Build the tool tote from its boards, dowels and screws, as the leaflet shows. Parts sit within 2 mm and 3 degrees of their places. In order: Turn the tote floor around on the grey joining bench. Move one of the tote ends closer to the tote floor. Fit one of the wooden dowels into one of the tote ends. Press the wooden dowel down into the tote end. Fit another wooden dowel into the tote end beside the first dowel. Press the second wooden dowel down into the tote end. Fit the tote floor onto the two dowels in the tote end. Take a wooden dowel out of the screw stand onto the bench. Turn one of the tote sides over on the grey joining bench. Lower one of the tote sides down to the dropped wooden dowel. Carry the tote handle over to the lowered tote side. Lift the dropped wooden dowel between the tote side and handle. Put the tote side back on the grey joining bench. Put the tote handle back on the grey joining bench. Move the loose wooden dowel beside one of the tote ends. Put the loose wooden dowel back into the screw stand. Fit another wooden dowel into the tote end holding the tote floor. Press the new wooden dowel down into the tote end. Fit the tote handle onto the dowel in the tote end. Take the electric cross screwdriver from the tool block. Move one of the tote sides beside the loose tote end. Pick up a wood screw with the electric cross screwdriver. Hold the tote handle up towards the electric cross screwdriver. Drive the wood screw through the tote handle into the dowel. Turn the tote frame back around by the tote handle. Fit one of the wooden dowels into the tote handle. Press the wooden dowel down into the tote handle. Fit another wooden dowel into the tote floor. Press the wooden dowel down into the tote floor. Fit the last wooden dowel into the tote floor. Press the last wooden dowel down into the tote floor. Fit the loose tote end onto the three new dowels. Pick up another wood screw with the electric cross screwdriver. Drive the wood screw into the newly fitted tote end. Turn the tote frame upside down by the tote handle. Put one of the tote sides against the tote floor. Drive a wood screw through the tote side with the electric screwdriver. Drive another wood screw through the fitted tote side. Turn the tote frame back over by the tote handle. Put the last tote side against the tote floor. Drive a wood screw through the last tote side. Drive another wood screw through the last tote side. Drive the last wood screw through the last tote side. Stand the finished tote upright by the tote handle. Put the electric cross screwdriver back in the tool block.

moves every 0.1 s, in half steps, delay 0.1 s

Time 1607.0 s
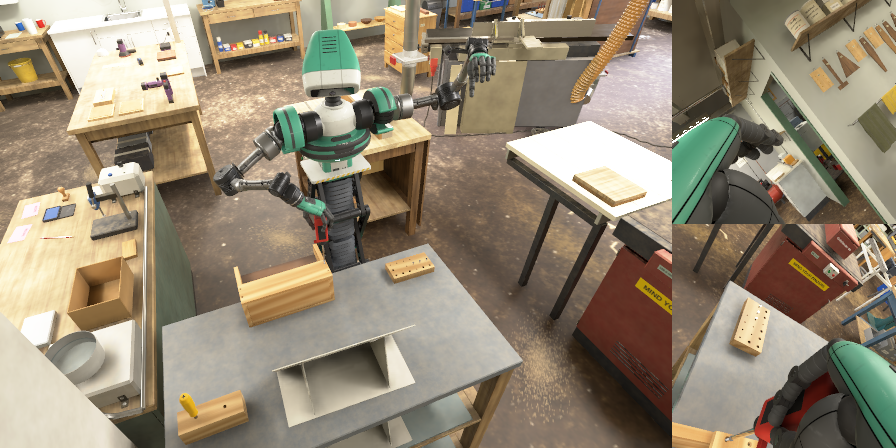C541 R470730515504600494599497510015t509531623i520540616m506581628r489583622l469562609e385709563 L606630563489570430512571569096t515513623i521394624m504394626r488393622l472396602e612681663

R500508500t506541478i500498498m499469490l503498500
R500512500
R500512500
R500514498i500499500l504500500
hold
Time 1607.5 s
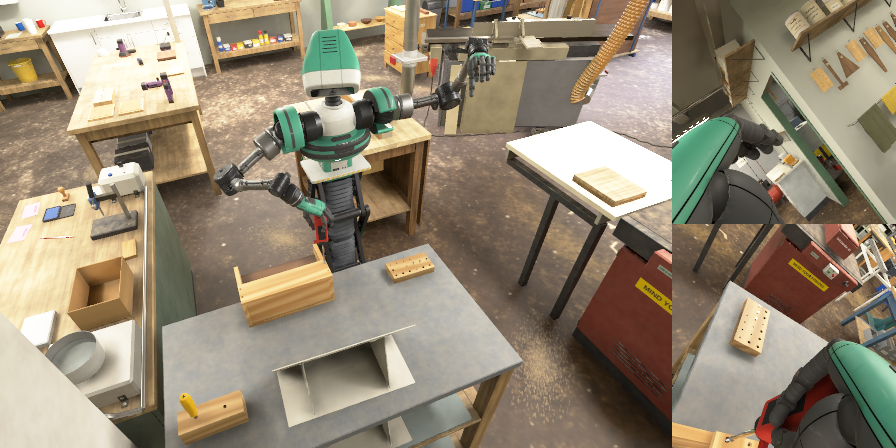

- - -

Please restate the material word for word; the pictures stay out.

Build the tool tote from its boards, dowels and screws, as the leaflet shows. Parts sit within 2 mm and 3 degrees of their places. In order: Turn the tote floor around on the grey joining bench. Move one of the tote ends closer to the tote floor. Fit one of the wooden dowels into one of the tote ends. Press the wooden dowel down into the tote end. Fit another wooden dowel into the tote end beside the first dowel. Press the second wooden dowel down into the tote end. Fit the tote floor onto the two dowels in the tote end. Take a wooden dowel out of the screw stand onto the bench. Turn one of the tote sides over on the grey joining bench. Lower one of the tote sides down to the dropped wooden dowel. Carry the tote handle over to the lowered tote side. Lift the dropped wooden dowel between the tote side and handle. Put the tote side back on the grey joining bench. Put the tote handle back on the grey joining bench. Move the loose wooden dowel beside one of the tote ends. Put the loose wooden dowel back into the screw stand. Fit another wooden dowel into the tote end holding the tote floor. Press the new wooden dowel down into the tote end. Fit the tote handle onto the dowel in the tote end. Take the electric cross screwdriver from the tool block. Move one of the tote sides beside the loose tote end. Pick up a wood screw with the electric cross screwdriver. Hold the tote handle up towards the electric cross screwdriver. Drive the wood screw through the tote handle into the dowel. Turn the tote frame back around by the tote handle. Fit one of the wooden dowels into the tote handle. Press the wooden dowel down into the tote handle. Fit another wooden dowel into the tote floor. Press the wooden dowel down into the tote floor. Fit the last wooden dowel into the tote floor. Press the last wooden dowel down into the tote floor. Fit the loose tote end onto the three new dowels. Pick up another wood screw with the electric cross screwdriver. Drive the wood screw into the newly fitted tote end. Turn the tote frame upside down by the tote handle. Put one of the tote sides against the tote floor. Drive a wood screw through the tote side with the electric screwdriver. Drive another wood screw through the fitted tote side. Turn the tote frame back over by the tote handle. Put the last tote side against the tote floor. Drive a wood screw through the last tote side. Drive another wood screw through the last tote side. Drive the last wood screw through the last tote side. Stand the finished tote upright by the tote handle. Put the electric cross screwdriver back in the tool block.

moves every 0.1 s, in half steps, delay 0.1 s

Time 1607.0 s
C541 R470730515504600494599497510015t509531623i520540616m506581628r489583622l469562609e385709563 L606630563489570430512571569096t515513623i521394624m504394626r488393622l472396602e612681663

R500508500t506541478i500498498m499469490l503498500
R500512500
R500512500
R500514498i500499500l504500500
hold
Time 1607.5 s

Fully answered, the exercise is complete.